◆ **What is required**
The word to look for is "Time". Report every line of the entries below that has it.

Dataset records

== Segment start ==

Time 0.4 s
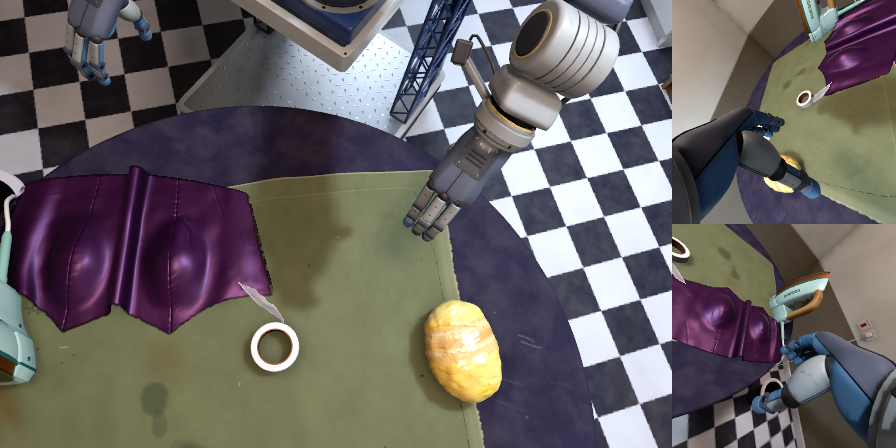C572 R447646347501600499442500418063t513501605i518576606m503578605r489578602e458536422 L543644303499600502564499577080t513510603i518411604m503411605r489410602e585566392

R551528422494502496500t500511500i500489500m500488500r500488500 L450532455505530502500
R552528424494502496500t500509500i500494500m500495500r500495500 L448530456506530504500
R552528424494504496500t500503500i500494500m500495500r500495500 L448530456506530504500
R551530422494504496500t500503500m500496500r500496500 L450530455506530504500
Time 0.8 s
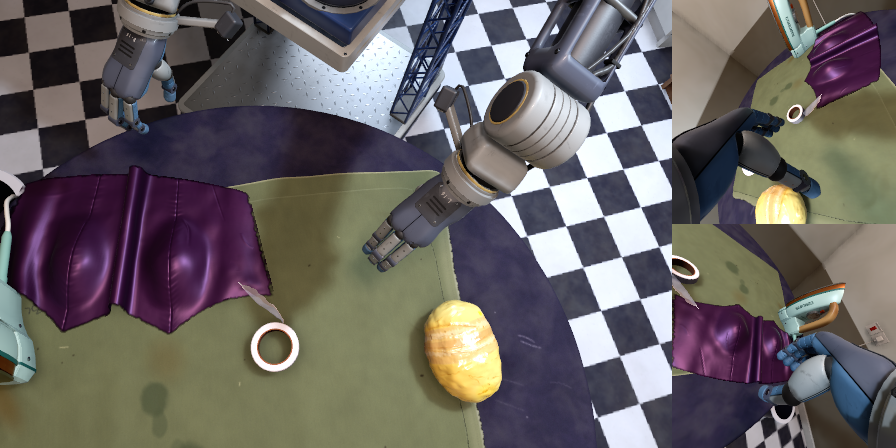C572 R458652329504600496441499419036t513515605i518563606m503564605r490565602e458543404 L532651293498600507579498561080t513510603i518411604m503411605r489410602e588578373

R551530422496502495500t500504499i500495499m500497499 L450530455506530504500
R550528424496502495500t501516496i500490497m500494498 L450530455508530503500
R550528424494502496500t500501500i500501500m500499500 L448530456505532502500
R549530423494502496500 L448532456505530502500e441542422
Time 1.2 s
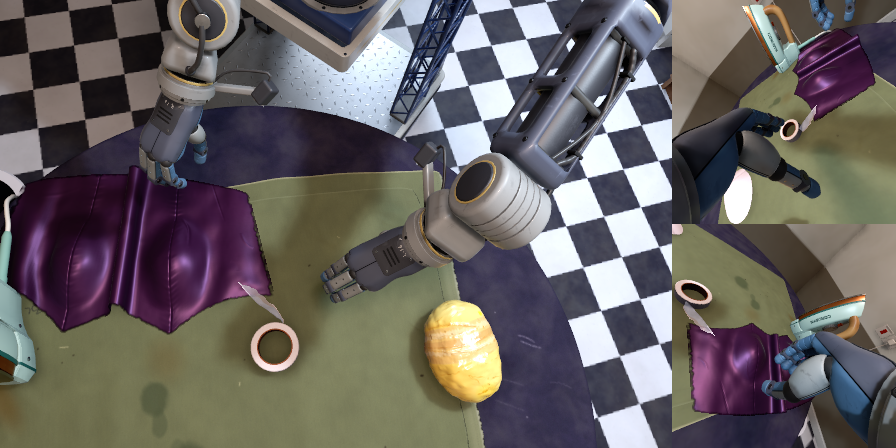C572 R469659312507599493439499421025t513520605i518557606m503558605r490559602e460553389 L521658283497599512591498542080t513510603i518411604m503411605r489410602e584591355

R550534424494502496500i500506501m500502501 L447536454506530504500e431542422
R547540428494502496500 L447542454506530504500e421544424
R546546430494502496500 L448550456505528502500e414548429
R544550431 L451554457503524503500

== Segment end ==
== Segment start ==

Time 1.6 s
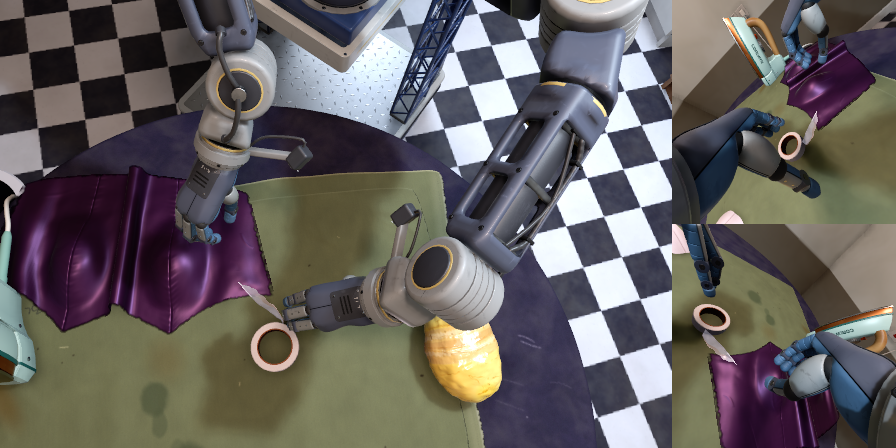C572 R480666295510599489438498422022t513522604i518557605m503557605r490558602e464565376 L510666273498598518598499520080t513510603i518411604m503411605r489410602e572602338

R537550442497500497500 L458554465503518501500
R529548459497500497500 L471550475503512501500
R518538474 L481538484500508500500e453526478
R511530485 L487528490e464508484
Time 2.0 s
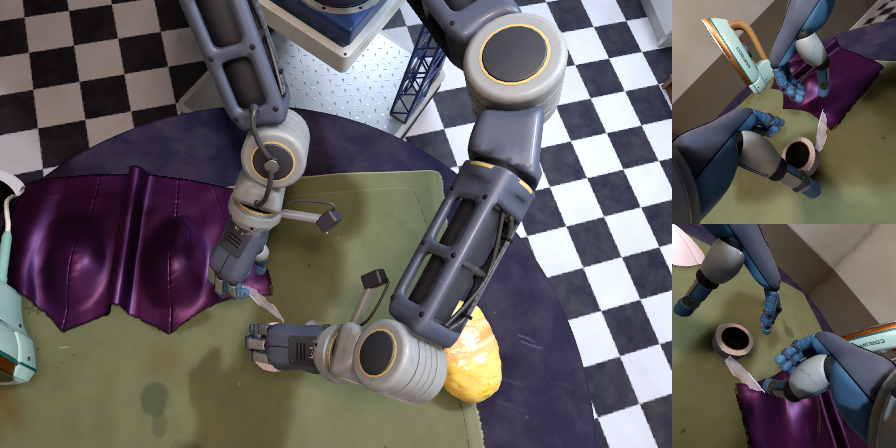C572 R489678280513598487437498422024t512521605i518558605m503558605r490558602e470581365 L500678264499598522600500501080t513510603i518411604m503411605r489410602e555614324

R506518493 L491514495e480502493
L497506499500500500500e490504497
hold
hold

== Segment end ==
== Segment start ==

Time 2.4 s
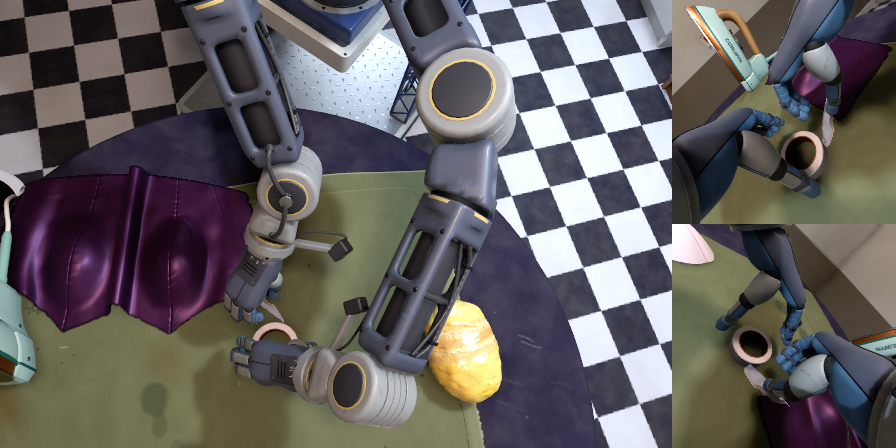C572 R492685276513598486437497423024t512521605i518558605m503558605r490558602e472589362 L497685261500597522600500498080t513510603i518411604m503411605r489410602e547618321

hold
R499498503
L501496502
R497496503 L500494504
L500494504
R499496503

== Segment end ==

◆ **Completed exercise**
Time 0.4 s
Time 0.8 s
Time 1.2 s
Time 1.6 s
Time 2.0 s
Time 2.4 s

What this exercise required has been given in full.